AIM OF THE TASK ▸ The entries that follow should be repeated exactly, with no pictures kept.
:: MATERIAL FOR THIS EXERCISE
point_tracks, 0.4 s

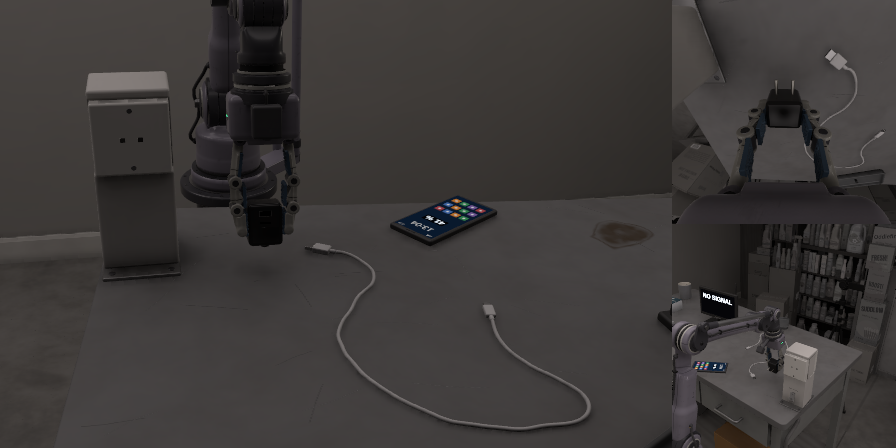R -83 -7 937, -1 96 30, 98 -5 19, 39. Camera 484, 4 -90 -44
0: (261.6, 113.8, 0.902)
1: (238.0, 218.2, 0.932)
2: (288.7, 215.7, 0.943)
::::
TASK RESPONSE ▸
point_tracks, 0.4 s

R -83 -7 937, -1 96 30, 98 -5 19, 39. Camera 484, 4 -90 -44
0: (261.6, 113.8, 0.902)
1: (238.0, 218.2, 0.932)
2: (288.7, 215.7, 0.943)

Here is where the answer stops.